Hence you can see all the nice files in the %tests/parse/
directory. And now that UPARSE is capable enough, I've even mined the R3-Alpha PARSE tests and sorted through them...adjusting them for UPARSE and making sure they work.
Mining Red Tests for Insight
This morning I hacked up a converter to translate Red's rather verbose test format to the more spare Rebol test form. At some point we'll be able to run Red's test suite directly "via Redbol", but I just wanted to go through and mine their parse tests for anything useful...and have them translated into the UPARSE way of saying things.

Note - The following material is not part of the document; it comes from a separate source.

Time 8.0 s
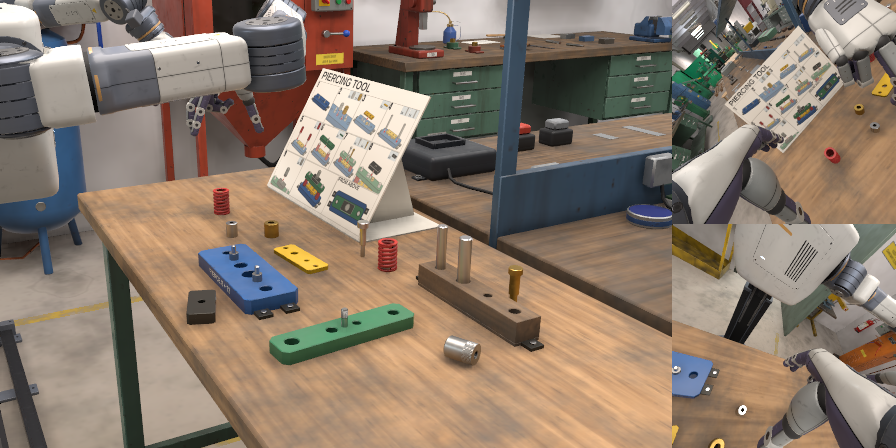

So... MEET %PARSE-TESTS-FROM-RED.TEST.REB!
(Note: Capture was done as of the last change to that file on Oct 16, 2020... commit 32c30072ff215fd4efc0200ab3572ffd7afc8e9f...curious they haven't added any parse tests for a year...?)
No small feat to go through those, but. Here we are. Most of them work--but BREAK and REJECT still need to be thought through as combinators. So the tests that don't work are the ones that use those. I'm starting them out as a commit of one file just to show what was taken if there's any question about that. But the next step is to break them out into the per-combinator files.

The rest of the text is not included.